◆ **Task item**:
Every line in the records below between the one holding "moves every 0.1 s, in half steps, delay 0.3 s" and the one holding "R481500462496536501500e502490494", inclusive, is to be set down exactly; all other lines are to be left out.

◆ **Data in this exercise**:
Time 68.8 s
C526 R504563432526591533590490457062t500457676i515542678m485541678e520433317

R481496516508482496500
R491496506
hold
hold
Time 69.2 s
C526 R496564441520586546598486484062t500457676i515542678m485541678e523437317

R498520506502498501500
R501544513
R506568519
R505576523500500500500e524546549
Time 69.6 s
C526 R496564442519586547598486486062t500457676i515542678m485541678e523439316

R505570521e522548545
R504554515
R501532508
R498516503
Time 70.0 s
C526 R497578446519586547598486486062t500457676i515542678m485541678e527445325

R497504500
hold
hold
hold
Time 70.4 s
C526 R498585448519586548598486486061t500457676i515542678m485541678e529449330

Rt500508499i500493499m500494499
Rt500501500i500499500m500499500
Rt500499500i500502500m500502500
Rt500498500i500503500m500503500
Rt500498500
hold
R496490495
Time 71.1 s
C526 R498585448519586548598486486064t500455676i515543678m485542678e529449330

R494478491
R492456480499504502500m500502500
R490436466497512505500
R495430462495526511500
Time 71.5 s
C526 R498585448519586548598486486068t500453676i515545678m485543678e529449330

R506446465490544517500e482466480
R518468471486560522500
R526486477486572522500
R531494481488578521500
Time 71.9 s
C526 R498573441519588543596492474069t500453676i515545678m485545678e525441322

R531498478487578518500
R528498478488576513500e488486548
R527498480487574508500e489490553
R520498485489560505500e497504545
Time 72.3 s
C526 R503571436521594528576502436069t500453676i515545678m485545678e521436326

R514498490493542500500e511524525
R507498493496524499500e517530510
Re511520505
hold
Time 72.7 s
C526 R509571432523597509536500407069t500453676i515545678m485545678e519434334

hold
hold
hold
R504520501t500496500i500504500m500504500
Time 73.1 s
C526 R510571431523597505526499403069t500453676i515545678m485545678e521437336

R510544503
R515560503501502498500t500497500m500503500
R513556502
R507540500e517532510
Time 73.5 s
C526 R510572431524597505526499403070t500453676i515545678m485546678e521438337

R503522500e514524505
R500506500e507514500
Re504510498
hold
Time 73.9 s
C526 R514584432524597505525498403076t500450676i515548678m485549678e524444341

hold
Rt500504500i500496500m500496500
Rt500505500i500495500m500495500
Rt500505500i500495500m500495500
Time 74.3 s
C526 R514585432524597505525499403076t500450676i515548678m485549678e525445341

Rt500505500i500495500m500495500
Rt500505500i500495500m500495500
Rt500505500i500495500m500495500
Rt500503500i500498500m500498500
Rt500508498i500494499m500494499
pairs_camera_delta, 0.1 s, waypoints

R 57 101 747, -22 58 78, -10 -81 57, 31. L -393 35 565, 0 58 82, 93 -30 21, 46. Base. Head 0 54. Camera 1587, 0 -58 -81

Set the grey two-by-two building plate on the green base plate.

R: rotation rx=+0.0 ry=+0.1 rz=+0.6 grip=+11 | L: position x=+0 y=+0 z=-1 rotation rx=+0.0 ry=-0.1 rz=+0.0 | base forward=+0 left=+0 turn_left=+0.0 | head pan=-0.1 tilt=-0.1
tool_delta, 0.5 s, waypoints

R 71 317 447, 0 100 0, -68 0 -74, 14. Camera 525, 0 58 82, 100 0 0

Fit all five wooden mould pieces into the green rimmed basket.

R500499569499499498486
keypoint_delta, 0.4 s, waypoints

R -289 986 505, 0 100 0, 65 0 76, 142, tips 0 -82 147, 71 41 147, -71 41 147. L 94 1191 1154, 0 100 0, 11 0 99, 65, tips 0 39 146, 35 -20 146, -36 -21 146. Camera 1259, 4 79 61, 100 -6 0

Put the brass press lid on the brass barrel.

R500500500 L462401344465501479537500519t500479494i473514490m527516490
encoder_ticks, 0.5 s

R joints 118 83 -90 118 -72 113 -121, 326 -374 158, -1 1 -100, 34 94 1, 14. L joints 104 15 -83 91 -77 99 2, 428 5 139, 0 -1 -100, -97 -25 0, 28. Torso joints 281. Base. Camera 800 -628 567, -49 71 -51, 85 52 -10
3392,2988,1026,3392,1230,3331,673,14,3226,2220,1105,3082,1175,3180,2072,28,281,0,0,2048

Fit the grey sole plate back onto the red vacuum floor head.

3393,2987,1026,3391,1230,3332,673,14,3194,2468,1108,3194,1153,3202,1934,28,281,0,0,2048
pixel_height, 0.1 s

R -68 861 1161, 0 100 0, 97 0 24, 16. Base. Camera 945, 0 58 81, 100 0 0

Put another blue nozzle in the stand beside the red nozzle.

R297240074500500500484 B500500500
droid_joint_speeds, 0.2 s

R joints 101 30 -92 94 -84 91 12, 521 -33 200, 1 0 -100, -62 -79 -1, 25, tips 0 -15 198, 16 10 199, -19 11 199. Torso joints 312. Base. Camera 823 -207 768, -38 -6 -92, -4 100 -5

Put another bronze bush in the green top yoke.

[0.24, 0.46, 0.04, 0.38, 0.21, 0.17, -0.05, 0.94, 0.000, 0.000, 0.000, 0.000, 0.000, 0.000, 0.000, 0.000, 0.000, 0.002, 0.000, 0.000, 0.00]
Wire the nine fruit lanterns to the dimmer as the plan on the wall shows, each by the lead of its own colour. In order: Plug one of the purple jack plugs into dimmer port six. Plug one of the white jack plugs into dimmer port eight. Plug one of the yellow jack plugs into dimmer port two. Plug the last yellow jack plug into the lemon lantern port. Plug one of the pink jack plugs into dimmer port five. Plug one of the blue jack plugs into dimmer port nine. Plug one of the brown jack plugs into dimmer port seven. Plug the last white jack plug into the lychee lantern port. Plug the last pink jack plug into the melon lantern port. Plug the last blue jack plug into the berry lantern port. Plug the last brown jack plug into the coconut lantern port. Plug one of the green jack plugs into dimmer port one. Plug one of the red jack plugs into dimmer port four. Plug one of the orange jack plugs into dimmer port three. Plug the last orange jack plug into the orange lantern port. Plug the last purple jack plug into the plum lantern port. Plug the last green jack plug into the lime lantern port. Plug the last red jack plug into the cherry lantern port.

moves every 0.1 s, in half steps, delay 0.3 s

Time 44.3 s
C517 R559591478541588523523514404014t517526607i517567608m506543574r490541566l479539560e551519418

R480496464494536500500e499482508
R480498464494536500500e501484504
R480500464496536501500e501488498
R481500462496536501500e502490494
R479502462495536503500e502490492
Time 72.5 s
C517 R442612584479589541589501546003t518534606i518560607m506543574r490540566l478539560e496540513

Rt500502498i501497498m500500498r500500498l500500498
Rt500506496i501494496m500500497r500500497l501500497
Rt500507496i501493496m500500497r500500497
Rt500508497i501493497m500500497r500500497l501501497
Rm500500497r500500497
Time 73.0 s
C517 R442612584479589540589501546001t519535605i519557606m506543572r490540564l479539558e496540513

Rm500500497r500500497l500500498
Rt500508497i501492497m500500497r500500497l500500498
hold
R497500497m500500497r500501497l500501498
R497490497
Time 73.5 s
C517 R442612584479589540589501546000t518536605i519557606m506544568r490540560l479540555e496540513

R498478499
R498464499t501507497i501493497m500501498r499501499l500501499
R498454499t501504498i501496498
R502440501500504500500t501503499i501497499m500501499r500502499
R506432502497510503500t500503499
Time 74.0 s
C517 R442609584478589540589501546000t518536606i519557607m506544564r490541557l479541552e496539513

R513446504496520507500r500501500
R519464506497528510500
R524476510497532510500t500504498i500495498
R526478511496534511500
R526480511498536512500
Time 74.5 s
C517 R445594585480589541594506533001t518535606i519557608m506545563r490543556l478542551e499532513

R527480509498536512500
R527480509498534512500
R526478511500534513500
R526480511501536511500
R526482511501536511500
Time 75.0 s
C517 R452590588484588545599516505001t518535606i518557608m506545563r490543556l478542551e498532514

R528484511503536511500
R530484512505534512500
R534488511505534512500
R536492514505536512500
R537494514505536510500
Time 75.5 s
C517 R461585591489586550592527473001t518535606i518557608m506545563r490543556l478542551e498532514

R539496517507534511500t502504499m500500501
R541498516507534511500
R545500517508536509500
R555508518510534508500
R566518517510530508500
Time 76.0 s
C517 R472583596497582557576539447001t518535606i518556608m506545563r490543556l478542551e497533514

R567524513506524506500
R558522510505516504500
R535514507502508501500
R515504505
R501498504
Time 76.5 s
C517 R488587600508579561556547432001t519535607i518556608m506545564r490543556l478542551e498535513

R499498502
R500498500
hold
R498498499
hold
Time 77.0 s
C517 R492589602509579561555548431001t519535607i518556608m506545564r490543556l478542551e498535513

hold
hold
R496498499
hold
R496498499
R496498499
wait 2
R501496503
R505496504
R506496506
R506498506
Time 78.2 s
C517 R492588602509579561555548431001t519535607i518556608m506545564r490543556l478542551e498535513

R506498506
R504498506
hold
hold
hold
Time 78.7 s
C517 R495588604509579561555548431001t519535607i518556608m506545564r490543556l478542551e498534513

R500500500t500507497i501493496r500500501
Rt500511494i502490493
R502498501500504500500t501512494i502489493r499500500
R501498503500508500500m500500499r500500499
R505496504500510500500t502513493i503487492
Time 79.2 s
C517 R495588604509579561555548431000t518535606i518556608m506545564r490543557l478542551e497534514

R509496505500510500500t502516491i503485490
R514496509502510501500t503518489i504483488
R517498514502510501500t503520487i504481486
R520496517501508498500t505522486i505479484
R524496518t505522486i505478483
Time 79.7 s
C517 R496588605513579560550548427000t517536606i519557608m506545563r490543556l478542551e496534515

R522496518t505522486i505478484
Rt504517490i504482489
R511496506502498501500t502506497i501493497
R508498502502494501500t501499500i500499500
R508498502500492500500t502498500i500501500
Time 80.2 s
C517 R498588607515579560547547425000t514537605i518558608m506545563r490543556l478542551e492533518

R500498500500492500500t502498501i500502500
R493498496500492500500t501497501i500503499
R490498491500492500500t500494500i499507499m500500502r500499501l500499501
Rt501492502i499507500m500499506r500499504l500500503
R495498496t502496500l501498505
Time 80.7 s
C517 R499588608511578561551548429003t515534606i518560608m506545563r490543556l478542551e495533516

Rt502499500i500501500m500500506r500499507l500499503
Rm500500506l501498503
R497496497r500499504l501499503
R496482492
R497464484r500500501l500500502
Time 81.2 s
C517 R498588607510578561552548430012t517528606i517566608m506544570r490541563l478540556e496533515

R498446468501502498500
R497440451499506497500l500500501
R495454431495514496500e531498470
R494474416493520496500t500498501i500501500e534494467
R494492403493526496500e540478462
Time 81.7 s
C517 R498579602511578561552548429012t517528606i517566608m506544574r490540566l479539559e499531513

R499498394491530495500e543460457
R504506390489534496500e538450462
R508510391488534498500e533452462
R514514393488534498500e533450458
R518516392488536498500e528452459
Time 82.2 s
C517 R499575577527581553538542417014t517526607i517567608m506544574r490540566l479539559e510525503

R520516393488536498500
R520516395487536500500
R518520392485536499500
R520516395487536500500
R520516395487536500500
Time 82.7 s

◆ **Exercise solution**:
moves every 0.1 s, in half steps, delay 0.3 s

Time 44.3 s
C517 R559591478541588523523514404014t517526607i517567608m506543574r490541566l479539560e551519418

R480496464494536500500e499482508
R480498464494536500500e501484504
R480500464496536501500e501488498
R481500462496536501500e502490494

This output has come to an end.